The introduction of all kinds of sophisticated electronics has increased the amperage requirements more than tenfold. Minimizing energy consumption of all components is an important priority to decrease fuel consumption and reduce the weight of needed power generation capability.
Smaller and Lighter Design
The inefficiencies of the traditional approach is being replaced by a fundamentally new design of stabilization technology. Rather than employ motors to stabilize the entire electro-optical sensor suite the innovation stabilizes only the Line of Sight (LoS) of these sensors.
Only very small motors are required to operate the moveable optical mirrors positioned in front of the sensors. The line of sight is stabilized by using two moving elements one for azimuth and one for elevation. An essential aspect of this new stabilization concept is the ability to stabilize the line of sight of all sensors in a multiple electro-optical sensor system.
The line of sight of all electro-optical sensors are merged together by optical components to create one line of sight. The modular nature of this new design concept affords many benefits in addition to the dramatically reduced size, weight and power requirements. The stabilization system can support sensor systems of any size and weight without the need to increase the load capacity of the motors.
Faster Speed Provides Improved Stabilization
And the new design is not only smaller and lighter, it is faster too. Because less force is required to move the mirrors than the traditional approach of moving the entire sensor system, the stabilization system is more responsive and therefore more effective in providing stability.
This new stabilization technology was initially developed by Nedinsco for a Missile Guidance Unit containing a daysight camera and laser guidance system. The MGU is used on a wheeled armored vehicle and controls the missile during its flight.
This new stabilization technology was developed to meet the stringent requirements of accuracy, dimensions and weight of this Missile Guidance System.
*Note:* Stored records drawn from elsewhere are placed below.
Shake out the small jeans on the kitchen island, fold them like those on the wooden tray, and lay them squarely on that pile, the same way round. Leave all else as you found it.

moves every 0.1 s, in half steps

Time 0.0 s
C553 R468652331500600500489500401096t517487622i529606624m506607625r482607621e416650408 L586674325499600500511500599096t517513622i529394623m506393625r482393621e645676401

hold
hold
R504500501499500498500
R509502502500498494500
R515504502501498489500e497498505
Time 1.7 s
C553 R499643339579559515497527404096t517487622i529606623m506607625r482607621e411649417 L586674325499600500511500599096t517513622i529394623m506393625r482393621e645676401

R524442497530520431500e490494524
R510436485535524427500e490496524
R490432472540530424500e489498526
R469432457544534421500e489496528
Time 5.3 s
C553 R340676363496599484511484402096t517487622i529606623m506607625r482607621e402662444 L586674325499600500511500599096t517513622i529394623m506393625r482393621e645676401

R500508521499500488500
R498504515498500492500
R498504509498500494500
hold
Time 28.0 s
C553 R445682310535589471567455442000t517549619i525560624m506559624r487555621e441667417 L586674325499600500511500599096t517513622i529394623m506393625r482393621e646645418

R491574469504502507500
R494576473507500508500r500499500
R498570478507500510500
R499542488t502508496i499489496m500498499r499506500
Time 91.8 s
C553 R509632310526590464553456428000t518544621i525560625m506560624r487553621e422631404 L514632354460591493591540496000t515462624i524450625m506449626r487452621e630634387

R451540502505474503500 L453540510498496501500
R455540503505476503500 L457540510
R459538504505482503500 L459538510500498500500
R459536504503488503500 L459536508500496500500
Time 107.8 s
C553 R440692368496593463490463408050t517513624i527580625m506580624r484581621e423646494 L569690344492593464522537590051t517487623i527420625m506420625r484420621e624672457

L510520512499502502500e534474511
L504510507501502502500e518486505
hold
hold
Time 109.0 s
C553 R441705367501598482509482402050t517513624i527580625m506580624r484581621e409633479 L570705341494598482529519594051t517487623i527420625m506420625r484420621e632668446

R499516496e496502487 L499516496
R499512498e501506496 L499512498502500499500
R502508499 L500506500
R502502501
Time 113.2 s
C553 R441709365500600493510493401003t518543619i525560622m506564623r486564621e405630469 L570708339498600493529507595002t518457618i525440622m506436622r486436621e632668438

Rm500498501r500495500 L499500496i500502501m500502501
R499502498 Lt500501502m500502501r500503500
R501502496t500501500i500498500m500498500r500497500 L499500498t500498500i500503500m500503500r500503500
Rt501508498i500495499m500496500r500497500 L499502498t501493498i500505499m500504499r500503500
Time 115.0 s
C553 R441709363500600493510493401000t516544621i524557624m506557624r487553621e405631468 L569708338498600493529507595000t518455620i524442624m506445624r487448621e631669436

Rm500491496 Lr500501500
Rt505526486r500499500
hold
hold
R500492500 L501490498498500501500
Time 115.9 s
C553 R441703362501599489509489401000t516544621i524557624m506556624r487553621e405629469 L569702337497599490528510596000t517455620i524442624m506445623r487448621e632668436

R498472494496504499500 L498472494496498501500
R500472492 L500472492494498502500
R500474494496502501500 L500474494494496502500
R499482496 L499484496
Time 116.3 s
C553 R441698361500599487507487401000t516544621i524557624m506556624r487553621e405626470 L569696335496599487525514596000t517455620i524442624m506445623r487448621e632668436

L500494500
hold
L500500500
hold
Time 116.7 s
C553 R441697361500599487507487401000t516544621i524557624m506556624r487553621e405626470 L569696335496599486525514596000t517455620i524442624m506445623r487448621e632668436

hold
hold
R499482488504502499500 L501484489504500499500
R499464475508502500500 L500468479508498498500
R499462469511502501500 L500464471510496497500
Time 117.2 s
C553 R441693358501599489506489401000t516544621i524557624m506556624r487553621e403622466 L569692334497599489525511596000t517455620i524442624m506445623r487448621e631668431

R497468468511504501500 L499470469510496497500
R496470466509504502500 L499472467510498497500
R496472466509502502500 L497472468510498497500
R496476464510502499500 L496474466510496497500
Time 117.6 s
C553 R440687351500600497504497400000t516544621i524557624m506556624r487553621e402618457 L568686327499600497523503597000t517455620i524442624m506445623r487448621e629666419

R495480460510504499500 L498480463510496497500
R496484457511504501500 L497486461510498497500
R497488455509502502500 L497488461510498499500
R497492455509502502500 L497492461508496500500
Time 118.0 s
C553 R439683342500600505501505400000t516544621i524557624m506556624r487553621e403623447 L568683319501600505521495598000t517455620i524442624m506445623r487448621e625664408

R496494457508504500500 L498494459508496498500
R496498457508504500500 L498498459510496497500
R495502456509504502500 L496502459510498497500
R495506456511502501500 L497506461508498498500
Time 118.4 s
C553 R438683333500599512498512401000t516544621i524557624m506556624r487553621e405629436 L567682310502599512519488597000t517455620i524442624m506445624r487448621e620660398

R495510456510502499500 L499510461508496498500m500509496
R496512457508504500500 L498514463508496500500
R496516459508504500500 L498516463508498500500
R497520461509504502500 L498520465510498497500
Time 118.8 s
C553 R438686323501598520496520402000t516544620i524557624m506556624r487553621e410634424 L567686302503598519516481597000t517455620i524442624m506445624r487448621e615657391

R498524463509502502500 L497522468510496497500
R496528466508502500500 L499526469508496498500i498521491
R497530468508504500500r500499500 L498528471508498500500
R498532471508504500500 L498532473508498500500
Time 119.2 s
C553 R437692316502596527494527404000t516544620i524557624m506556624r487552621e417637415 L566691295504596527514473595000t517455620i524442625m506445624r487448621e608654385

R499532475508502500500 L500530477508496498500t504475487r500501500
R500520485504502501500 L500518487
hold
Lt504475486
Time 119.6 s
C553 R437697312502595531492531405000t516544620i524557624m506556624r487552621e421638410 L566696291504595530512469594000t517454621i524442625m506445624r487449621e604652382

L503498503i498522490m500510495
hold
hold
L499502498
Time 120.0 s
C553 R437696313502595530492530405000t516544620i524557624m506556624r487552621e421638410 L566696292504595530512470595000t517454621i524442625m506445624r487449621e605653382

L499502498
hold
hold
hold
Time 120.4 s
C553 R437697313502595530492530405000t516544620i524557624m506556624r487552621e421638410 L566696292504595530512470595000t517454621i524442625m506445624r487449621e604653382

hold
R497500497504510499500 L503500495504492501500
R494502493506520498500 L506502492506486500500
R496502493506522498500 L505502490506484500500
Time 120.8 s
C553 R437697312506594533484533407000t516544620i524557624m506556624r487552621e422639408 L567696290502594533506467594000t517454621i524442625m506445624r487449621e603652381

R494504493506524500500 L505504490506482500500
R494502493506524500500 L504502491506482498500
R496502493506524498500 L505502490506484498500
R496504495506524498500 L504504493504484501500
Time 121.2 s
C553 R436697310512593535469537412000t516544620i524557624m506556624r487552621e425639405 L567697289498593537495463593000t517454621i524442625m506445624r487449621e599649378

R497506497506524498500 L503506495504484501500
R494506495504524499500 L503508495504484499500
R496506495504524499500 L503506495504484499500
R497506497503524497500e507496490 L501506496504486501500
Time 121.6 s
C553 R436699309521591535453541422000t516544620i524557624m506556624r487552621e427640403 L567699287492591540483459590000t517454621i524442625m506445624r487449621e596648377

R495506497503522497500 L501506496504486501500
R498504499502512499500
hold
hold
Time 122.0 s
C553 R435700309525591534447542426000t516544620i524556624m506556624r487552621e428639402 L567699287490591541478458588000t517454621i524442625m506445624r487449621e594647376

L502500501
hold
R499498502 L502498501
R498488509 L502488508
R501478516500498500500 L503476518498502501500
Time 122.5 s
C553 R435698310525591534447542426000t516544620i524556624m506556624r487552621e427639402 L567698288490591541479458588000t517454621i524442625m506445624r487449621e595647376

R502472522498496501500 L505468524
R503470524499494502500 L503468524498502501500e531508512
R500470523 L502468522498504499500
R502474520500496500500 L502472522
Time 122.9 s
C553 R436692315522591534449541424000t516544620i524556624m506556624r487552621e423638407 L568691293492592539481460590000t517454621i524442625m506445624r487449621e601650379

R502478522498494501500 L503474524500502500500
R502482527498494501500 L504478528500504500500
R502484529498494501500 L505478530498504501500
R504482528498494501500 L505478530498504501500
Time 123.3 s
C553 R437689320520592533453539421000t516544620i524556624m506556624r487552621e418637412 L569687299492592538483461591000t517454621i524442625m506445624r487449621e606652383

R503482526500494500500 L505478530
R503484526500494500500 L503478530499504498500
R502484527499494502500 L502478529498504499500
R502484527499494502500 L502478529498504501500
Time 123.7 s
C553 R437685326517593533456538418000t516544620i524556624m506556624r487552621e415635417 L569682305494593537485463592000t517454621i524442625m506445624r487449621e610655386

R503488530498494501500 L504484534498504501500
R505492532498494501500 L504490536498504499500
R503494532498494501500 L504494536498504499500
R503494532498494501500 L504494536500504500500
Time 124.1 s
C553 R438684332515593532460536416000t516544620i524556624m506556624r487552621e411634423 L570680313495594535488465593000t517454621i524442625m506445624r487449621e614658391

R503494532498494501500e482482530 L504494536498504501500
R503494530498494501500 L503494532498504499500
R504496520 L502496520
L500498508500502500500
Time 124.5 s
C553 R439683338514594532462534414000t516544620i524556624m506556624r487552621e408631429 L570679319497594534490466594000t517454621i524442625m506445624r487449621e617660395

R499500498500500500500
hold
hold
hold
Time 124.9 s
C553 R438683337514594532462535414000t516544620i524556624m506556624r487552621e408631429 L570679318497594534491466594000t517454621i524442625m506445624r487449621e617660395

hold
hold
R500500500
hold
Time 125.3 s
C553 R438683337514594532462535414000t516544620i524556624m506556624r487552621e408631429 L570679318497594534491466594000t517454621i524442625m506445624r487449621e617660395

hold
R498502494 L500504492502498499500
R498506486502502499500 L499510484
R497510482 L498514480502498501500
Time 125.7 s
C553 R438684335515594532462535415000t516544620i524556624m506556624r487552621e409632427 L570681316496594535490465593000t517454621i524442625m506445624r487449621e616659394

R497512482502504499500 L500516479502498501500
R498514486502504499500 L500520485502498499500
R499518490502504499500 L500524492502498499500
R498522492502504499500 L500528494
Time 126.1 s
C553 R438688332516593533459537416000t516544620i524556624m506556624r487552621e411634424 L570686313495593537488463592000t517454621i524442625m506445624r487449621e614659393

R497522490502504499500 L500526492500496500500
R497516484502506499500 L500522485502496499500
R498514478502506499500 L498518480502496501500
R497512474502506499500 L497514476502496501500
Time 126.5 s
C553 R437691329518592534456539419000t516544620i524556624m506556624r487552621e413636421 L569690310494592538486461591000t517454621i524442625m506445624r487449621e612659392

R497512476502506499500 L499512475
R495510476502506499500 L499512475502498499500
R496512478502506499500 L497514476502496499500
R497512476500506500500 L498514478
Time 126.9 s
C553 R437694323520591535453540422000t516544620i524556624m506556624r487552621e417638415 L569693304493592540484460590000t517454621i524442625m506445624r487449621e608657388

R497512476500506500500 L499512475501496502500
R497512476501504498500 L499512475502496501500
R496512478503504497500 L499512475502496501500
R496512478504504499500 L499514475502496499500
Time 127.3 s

The flexible, modular design has made this stabilization system suitable for any sensor system incorporating multiple electro-optical sensors.
Advantages of the New Design Concept
This new concept makes it possible to design a more compact SwaP optimized stabilization solution in situations with constraints typical of armored vehicles—limited available space and limited available power.
Size. The space savings are significant and critically important in cramped armored vehicles. The compact size affords more options for optimal placement on the exterior.
Weight. Because the motors are only moving mirrors and not the entire electro-optical sensor system, the motors are smaller. The entire system, including its enclosure, is smaller, resulting in weight reduction of up to 50%.
Power usage. Smaller motors draw significantly less electrical power.
Stabilization performance. The system is faster and more responsive because only the mirrors need to be moved. As a result, much higher stabilization accuracy and dynamic performance is achieved.
Modularity, Flexibility and Cost. The mirrors, electronics and stabilization software are modular, making the system flexible and adaptable for future requirements New electro-optical sensors of any type and size can be easily incorporated to utilize the merged line of sight. Therefore development costs and hardware costs are significantly reduced.
Less is More
This innovative new design concept provides a significantly more effective and efficient stabilization method for multiple electro-optical sensor systems. By rethinking the basic architecture, the new design reduces negative attributes of size, weight and power consumption while enhancing stabilization performance through improved speed, responsiveness and accuracy.